Same model performs very diferent in Keras and Flux

In a class I'm taking, the professor gave us two datasets, one of 301 late-type galaxies and the other one of 301 early-type galaxies, and we build a model in Keras so it can differentiate them:

input_img = Input(shape=(128,128,3))

x = Conv2D(filters = 16, kernel_size= (3,3), strides = (1,1), activation='relu', padding = 'same')(input_img)
x = MaxPooling2D((2,2),padding = 'same')(x)

x = Conv2D(filters = 32, kernel_size= (3,3), strides = (1,1), activation='relu', padding = 'same')(x)
x = MaxPooling2D((2,2),padding = 'same')(x)

x = Conv2D(filters = 64, kernel_size= (3,3), strides = (1,1), activation='relu', padding = 'same')(x)
x = MaxPooling2D((2,2),padding = 'same')(x)

x = Flatten()(x)
x = Dense(32, activation = 'relu')(x)
x = Dropout(0.3)(x)
x = Dense(16, activation = 'relu')(x)
out = Dense(1, activation = 'sigmoid')(x)

model = Model(inputs = input_img, outputs = out)
model.compile(loss = 'binary_crossentropy', optimizer = 'adam', metrics = ['accuracy'])
history = model.fit(X_train, Y_train, batch_size = 32, epochs = 20)

Since I like Julia more than Python, I tried to build the same model in Flux.jl and according to what I read in the Flux Docs this is what the Flux model looks like:

model2 = Chain(            
    Conv((3, 3), 3 => 16, relu, pad=SamePad(), stride=(1, 1)),
    MaxPool((2,2), pad=SamePad()),
    Conv((3, 3), 16 => 32, relu, pad=SamePad(), stride=(1, 1)),
    MaxPool((2,2), pad=SamePad()),
    Conv((3, 3), 32 => 64, relu, pad=SamePad(), stride=(1, 1)),
    MaxPool((2,2), pad=SamePad()),
    Flux.flatten,
    Dense(16384 => 32, relu),
    Dense(32 => 16, relu),

    Dense(16 => 1),
    sigmoid
)

But when I train the models in what I think are the same conditions, I get very different results. In Keras the final lost after 20 Epochs is loss: 0.0267 and in Flux after 30 Epochs the loss is 0.4082335f0, so I don't know where this difference in loss could come from since I'm using the same batch size in both models and the data treatment is the same (I think). Python:

X1 = np.load('/home/luis/Descargas/cosmo-late.npy')
X2 = np.load('/home/luis/Descargas/cosmo-early.npy')
X = np.concatenate((X1,X2), axis = 0).astype(np.float32)/256.0
Y = np.zeros(X.shape[0])
Y[0:len(X1)] = 1
rand_ind = np.arange(0,X.shape[0])
np.random.shuffle(rand_ind)
X = X[rand_ind]
Y = Y[rand_ind]
X_train = X[50:]
Y_train = Y[50:]
X_test = X[0:50]
Y_test = Y[0:50]

Julia:

X1 = npzread("./Descargas/cosmo-late.npy")
X2 = npzread("./Descargas/cosmo-early.npy")
X = cat(X1,X2,dims=1)
X = Float32.(X)./256
Y = zeros(1,size(X)[1])
Y[1,1:length(X1[:,1,1,1])] .= 1
ind = collect(1:length(Y[1,:]))
shuffle!(ind)
X = X[ind,:,:,:]
Y = Y[:,ind]
X_train = X[51:length(X[:,1,1,1]),:,:,:]
Y_train = Y[:,51:length(Y)]
X_test = X[1:50,:,:,:]
Y_test = Y[:,1:50]
X_train = permutedims(X_train, (2, 3, 4, 1))
X_test = permutedims(X_test, (2, 3, 4, 1))

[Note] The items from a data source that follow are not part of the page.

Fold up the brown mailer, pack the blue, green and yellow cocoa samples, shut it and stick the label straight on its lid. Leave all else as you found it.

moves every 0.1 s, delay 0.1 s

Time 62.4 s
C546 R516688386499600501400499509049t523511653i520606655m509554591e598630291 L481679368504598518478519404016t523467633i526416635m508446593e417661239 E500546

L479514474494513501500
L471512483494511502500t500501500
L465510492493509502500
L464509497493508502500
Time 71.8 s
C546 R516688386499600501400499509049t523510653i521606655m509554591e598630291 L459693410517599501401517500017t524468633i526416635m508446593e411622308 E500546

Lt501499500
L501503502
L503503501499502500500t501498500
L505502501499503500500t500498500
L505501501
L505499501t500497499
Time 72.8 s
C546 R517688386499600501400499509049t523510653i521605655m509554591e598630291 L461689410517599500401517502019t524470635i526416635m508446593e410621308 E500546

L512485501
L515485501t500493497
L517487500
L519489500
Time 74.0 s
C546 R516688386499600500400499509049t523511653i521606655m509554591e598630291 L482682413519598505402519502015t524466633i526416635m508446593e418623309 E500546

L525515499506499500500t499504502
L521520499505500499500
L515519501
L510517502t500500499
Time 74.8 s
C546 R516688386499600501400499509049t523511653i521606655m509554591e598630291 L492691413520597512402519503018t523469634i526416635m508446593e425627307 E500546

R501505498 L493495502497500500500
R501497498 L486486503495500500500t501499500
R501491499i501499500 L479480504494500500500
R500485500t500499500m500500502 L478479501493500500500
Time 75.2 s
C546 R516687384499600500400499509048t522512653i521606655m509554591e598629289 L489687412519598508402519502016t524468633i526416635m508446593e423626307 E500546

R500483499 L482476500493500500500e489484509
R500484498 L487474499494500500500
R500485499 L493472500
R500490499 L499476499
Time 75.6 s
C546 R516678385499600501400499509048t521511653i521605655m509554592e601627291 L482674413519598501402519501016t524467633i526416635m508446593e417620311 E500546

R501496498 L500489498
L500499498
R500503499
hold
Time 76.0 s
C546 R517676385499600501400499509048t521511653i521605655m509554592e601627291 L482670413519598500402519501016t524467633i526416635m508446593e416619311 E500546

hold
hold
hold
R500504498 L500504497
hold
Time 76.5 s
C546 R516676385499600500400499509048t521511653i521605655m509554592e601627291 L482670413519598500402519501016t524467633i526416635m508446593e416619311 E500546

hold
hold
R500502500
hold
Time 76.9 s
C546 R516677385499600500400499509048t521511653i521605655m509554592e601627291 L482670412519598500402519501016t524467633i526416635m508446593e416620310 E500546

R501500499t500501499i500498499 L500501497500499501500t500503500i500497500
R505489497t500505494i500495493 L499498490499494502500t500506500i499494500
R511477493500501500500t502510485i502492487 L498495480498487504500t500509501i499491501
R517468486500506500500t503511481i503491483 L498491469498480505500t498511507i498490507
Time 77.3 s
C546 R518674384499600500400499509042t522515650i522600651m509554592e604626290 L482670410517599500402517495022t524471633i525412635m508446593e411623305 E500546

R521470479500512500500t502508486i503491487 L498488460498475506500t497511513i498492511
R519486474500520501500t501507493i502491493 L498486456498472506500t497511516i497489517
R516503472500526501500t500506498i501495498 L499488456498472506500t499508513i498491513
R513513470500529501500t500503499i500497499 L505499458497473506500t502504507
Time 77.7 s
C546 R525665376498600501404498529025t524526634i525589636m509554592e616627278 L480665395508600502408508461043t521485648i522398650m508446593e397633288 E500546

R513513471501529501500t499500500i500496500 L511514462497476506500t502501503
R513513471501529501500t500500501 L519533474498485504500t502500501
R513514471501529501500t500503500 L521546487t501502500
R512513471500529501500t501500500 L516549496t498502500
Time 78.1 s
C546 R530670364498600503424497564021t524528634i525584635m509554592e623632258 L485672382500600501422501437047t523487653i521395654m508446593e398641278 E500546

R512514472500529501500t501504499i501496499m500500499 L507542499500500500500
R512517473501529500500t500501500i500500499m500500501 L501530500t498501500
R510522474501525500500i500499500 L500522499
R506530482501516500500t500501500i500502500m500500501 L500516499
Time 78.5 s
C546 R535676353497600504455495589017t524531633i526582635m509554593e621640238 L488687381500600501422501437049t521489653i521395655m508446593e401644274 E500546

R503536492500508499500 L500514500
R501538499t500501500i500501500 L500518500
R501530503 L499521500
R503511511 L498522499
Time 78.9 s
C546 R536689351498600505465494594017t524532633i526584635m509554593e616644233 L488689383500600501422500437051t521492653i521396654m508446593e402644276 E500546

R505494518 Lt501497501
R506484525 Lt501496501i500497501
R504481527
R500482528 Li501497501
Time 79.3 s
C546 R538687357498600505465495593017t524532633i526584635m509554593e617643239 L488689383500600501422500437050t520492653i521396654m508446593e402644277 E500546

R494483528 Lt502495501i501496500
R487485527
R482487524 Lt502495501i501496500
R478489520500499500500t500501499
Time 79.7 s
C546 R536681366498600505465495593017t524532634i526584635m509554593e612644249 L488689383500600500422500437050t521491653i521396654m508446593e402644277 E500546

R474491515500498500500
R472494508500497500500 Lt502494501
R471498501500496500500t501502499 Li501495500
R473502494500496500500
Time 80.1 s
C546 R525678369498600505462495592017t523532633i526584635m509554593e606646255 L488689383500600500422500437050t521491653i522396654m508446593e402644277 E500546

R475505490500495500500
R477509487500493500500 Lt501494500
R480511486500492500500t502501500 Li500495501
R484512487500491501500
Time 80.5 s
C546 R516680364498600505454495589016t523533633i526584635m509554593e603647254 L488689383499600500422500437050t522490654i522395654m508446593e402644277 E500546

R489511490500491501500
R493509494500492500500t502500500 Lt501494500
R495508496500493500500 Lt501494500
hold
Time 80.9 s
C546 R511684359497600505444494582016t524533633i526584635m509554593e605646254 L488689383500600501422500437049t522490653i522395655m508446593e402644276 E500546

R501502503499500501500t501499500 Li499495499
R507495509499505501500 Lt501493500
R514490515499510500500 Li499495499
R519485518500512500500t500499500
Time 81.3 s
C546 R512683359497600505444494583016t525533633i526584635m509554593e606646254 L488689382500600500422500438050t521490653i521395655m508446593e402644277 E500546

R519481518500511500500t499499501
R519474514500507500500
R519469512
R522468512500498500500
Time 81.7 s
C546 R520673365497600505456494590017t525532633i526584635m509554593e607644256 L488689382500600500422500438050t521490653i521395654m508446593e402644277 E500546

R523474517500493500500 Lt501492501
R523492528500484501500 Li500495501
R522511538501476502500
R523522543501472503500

And the training in Julia goes:

train_set = Flux.DataLoader((X_train, Y_train), batchsize=32)
loss(x, y) = Flux.logitbinarycrossentropy(x, y)
opt = Flux.setup(Adam(), model2)
loss_history = Float32[]

for epoch = 1:30
    Flux.train!(model2, train_set, opt) do m,x,y
        err = loss(m(x), y)
        ChainRules.ignore_derivatives() do
            push!(loss_history, err)
        end
        return err
    end
end

Can anyone pls help me, I can't figure it out.

Solution

Based on my comment about skipping sigmoid when using logitbinarycrossentropy, I had a quick go at testing this for some scrap data, and with your current implementation I also ended up at 0.5 ish loss, while after removing the sigmoid I reached much lower values.

You can also choose to keep the sigmoid and use binarycrossentropy instead, though it seems that is not as numerically stable so it is better to do it with logitbinarycrossentropy.